Por fin se sentía libre de ese peso en el pecho.
Mostrar debilidad y suplicar nunca haría que nadie la respetara ni resolvería el problema.
Tenía que mantenerse firme y establecer límites claros si quería crearse un espacio propio y darle otra oportunidad a su matrimonio con Connor en el futuro.

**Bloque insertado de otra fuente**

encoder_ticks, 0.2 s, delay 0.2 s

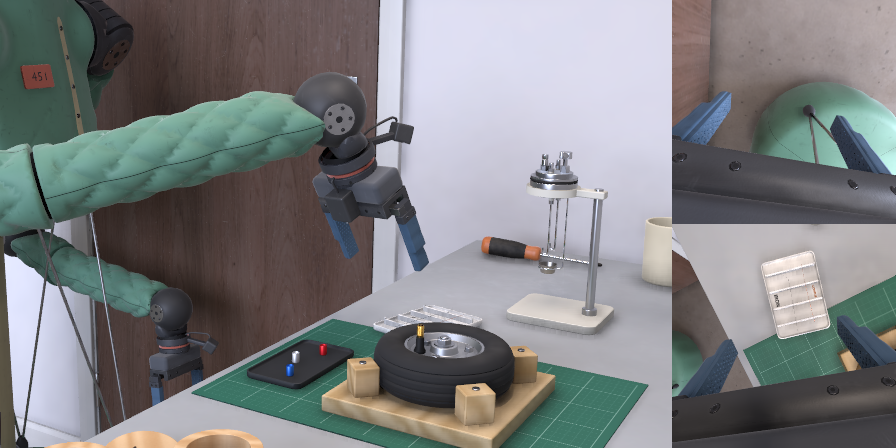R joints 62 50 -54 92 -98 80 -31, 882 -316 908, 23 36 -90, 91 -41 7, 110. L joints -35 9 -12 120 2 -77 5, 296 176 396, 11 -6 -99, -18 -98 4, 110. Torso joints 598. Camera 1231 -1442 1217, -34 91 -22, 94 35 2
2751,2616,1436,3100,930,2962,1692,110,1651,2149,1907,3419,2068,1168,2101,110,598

Para entonces, ya había caído la noche. Se acercaba la medianoche, pero Connor seguía en su estudio.
Tras terminarse la ducha y ponerse el pijama, Joslyn se detuvo en el umbral y llamó suavemente a la puerta abierta.
—¿Ya casi has terminado? Deberías venir a descansar.
Connor levantó la vista de la pantalla y la miró.
—Sí, ya casi he terminado. —Cerró el portátil, se levantó de la silla y se dirigió hacia ella.
Juntos, volvieron al dormitorio principal.
Joslyn sacó el cabestrillo. Sin decir nada, Connor se quedó de pie en silencio frente a ella y levantó un poco el brazo izquierdo.
A estas alturas, el proceso les resultaba completamente natural a ambos. Joslyn le colocó el cabestrillo a Connor por el cuello, lo ajustó, le colocó el brazo a una altura cómoda sobre el pecho y bajó la cabeza para atar los extremos.
«¿Te queda demasiado apretado?», preguntó mientras sus dedos tocaban el nudo detrás de su nuca.
«No, está bien. Gracias».
«¿Por qué me das las gracias?», preguntó Joslyn mientras se apartaba y comprobaba el brazo inmovilizado, como si acabara de terminar algo importante.